NSA trove shows 9:1 ratio of innocents to suspicious people in "targeted surveillance"
First published 7:16 am Sun, Jul 6, 2014
NSA data shows that 90 percent of people surveilled are innocent Americans whom the agency is legally prohibited from spying upon. Cory Doctorow looks at what the NSA means when it says "targeted."
The review was undertaken by Barton Gellman, Julie Tate and Ashkan Soltani for the Washington Post,
working from a cache of previously undisclosed primary surveillance
data that Edward Snowden took with him when he left the NSA.
In many cases, it's clear that the NSA has good reason to be
concerned about its surveillance targets, but it's also clear that the
collateral targets -- who far outnumber the first group -- have
intimate, totally irrelevant information about their lives collected and
retained by the spies, where it is routinely accessed by spies,
analysts, and private-sector contractors.

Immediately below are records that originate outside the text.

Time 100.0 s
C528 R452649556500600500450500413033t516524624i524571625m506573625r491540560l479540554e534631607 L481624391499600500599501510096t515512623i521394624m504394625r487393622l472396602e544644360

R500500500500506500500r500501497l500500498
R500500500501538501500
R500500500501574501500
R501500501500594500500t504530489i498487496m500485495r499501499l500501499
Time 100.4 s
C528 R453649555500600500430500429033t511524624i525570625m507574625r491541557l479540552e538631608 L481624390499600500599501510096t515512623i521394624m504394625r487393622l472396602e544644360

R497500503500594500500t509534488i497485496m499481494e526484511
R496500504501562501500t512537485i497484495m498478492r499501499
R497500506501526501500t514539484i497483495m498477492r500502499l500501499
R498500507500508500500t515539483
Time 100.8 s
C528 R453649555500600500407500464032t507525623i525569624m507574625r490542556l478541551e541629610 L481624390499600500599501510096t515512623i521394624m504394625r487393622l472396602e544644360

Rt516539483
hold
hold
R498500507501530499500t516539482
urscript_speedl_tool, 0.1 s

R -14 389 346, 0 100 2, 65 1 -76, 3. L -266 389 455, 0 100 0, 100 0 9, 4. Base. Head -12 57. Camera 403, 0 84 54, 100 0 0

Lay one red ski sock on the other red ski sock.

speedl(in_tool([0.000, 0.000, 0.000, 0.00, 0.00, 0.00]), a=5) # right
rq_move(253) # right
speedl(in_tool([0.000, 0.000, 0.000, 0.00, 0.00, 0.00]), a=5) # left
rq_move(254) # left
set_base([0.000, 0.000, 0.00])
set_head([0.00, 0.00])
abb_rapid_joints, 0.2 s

Almost everything in the NSA cache is haystack, in other words, with
just a few needles. And the hay is deliberately collected and retained,
even though it consists of things like love notes, baby pictures,
medical records, and other intimate data belonging to people who are
under no suspicion at all.
And while foreigners -- myself included -- are justifiably anxious about
the possibility that the NSA faces no legal hurdles to collection of
our data, it's significant that the NSA deliberately targets Americans
in the USA and abroad. That's because the NSA is legally enjoined from
spying on Americans, and the proof that the agency is flouting this
prohibition is evidence of illegal activity and strengthens the case for
more oversight, reform and intervention from the US Congress.
The NSA uses laughably sloppy tools for deciding whether a target is a
"US person" (a person in the USA, or an American citizen abroad). For
example, people whose address books contain foreign persons are presumed
by some analysts to be foreign. Likewise, people who post in "foreign"
languages (the US has no official state language) are presumed by some
analysts to be non-US persons.
When the NSA does determine that it is intercepting US persons'
communications, it is required to take "minimization" steps on any data
it retains. However, many of these minimization steps are likewise
laughably inadequate -- for example, in early 2009, the files refer to
"minimized U.S. president-elect," rather than Barack Obama, but you
hardly need be a surveillance mastermind to make sense of this.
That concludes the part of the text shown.